Alec Eichenlaub doesn't know exactly what he wants to do when he grows up. But he knows it will probably involve working with his hands.
"I take things apart, and my dad says it works better than it had before," he says as he uses a wrench to wrestle with a screw on the front wheel of a dusty BMX bike in the Maker's Lab at Jewett Elementary School.
Attending Jewett means Alec has had more experience with wrenches, woodworking and even pottery than perhaps most fourth-graders. And his repertoire is about to increase. He's signed up for a new exploratory class focused exclusively on bike repair and maintenance — under the tutelage of none other than his principal, Tom Rambo.
Rambo says it was the practically empty bike racks lining the west side of his school that inspired him to incorporate bicycles into Jewett's efforts to provide hands-on learning opportunities.
"I have 600 kids who attend this school, and I look at our bike rack in the morning, and there’s two bikes in there," he says. "Maybe one of the reasons is they just don’t know how to fix them or are uncomfortable with them. I wanted to generate a little more excitement around kids riding bikes."

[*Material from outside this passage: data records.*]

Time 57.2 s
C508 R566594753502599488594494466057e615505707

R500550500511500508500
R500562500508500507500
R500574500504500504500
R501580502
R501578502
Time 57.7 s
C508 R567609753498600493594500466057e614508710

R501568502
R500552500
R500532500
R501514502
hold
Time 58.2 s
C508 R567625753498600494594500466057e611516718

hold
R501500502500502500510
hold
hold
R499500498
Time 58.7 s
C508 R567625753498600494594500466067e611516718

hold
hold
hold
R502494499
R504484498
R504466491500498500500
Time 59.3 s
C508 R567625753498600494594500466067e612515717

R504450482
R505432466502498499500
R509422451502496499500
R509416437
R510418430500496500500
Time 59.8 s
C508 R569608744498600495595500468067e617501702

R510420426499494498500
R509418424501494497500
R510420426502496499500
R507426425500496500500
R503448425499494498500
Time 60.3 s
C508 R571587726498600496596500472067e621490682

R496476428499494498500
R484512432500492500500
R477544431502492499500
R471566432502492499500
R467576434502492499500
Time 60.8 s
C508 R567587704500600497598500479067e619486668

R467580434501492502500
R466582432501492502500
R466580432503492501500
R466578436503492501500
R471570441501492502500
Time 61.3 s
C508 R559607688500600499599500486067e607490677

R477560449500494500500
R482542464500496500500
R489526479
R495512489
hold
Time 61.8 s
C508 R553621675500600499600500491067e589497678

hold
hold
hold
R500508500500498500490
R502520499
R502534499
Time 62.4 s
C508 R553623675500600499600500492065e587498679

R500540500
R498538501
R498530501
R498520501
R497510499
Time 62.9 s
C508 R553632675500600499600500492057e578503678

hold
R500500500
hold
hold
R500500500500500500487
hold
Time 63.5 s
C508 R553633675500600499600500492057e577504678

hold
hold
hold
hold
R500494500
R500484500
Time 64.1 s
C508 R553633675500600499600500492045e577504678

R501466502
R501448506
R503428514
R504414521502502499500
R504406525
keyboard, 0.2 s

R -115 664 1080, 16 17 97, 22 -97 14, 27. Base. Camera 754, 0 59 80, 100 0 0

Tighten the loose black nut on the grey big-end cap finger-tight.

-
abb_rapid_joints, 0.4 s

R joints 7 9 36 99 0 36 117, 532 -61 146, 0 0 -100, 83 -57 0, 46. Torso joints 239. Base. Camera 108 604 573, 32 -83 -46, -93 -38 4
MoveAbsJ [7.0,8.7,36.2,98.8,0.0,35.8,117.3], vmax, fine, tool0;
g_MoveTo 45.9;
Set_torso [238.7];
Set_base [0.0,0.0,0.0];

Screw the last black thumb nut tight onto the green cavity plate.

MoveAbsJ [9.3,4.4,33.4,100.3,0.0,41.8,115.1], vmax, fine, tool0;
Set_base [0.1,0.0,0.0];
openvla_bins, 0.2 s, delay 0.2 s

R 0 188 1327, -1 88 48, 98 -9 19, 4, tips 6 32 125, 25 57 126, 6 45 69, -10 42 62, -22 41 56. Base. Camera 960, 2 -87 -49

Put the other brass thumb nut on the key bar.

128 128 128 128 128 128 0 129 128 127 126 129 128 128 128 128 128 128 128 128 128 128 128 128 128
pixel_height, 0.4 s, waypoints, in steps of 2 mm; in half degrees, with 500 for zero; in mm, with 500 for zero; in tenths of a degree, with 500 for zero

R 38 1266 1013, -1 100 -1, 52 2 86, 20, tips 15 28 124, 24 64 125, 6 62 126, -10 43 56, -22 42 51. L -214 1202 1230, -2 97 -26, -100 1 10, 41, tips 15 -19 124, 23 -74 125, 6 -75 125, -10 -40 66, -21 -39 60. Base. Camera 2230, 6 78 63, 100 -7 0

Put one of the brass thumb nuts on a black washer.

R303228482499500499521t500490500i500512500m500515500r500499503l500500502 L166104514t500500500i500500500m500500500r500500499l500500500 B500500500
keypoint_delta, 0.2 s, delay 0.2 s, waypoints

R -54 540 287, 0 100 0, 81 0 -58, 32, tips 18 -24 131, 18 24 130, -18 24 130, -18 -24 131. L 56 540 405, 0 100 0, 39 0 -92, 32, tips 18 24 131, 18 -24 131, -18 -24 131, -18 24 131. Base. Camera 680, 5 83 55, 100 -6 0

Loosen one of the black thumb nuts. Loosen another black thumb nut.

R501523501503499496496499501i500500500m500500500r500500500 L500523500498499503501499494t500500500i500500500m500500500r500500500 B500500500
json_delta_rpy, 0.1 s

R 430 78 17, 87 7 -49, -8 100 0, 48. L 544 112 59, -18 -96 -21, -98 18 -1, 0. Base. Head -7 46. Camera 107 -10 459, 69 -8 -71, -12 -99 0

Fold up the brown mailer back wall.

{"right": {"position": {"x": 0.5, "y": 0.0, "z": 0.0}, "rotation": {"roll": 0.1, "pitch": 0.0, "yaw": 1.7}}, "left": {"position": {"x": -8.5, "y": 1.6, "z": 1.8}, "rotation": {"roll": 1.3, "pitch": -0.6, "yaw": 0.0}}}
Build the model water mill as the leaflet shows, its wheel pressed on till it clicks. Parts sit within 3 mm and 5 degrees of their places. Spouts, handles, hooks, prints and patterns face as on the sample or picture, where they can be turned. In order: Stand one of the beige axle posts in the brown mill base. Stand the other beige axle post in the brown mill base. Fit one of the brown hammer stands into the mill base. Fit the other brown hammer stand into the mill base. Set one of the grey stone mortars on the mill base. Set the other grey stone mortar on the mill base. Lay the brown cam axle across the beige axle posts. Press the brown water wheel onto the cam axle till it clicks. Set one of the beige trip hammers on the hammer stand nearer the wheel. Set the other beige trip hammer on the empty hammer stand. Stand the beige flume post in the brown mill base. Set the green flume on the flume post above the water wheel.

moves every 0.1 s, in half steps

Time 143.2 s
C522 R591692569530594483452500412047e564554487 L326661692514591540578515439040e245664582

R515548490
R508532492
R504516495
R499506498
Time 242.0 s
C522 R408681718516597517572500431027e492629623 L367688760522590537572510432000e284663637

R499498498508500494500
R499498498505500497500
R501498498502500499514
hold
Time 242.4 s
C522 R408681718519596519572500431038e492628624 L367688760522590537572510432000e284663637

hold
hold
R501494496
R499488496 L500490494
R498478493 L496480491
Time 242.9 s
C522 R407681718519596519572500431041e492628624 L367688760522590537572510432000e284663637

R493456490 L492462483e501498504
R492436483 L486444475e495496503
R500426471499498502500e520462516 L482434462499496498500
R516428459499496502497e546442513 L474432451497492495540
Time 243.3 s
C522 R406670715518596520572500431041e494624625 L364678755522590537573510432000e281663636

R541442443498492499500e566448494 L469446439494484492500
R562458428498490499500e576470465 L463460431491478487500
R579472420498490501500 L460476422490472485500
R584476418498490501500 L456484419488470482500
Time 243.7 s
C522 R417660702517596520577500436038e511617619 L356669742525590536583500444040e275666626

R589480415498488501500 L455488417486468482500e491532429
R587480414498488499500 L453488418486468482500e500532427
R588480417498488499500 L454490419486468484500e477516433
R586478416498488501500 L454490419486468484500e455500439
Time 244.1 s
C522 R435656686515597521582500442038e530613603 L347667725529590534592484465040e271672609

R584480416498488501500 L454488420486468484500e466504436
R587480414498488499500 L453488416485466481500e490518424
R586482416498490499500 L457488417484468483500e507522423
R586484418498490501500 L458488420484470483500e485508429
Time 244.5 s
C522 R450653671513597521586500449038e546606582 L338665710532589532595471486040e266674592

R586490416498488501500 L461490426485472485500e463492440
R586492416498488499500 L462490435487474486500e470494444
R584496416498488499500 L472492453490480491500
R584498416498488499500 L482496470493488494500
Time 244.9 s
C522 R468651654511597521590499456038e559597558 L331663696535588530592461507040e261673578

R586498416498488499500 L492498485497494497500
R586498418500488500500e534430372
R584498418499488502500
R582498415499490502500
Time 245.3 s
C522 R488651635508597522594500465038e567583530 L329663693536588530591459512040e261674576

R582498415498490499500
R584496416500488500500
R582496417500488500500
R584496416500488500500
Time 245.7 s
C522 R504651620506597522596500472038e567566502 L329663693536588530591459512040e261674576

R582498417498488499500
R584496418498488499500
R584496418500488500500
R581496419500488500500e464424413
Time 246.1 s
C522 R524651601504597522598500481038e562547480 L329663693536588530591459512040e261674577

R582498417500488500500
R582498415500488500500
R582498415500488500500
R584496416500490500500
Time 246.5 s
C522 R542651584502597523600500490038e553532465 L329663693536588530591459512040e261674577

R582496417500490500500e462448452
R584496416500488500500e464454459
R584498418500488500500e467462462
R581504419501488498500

His exploratory course, which launched Friday, will be offered first to students in grades three through five, and then exclusively to fourth-graders. The longtime Southern Oregonian says he's "not able to ask my staff something that I’m not willing to do."
That "something" was shifting these once-weekly learning experiences, which used to be offered as after-school programs, into the regular school day. Third-, fourth- and fifth-grade teachers design the courses based on their own interests or skills, and students then get to pick their top three choices. They're assigned based on preference, as space allows.
Rambo says this round of the five-week exploratory classes includes sewing, culinary arts, fishing and videography. His class takes place in part under the watchful eye of Maker's Lab instructor Jasper Stead.
Stead, a former construction worker who took his first shop class in seventh grade, sees himself as a living testament to why the classes being held in the Maker's Lab are important. Without the chance to learn practical hands-on work as a student, he says, "I wouldn't have gone anywhere out of school.
"You can be proud of something you build with your hands," he says, adding that he still owns the coffee and end tables he made in his first year of woodworking. "It shocks me to know schools have gotten rid of so many of these things."
Stead says that elementary students are "really resilient" and pick up skills readily.
That resilience seems evident in Alec's approach as he adjusts his position next to the bike, keeping a foot firmly planted on the handlebars, and tries another wrench. When it's still too large, he searches for another — no complaints, no sighs of frustration.
"What's a smaller size than five-eighths?" Rambo asks him. This process includes many of the different learning experiences he aims to provide in the exploratory classes: creative problem-solving, flexibility in thinking.
His class will also help prepare Jewett fourth-graders for their upcoming spring bicycle field trip, an annual tradition held in June. More than 100 fourth-graders ride together to Hawthorne Park and have lunch. Those who take Rambo's class will be prepared to repair a flat tire or adjust a loose bike chain.
Rambo doesn't accept much credit for spurring the effort to bring hands-on work back into his school: He says Jewett parents have played an integral role, and they've put money where their mouths are. Jewett's PTO has provided around $20,000 for the Maker's Lab alone, he says.
"Parents want their kids to have exciting experiences," he says. "Parents want their kids to want to come to school."
The grin on Alec's face as he puts away the tools seems to display he's caught the spirit.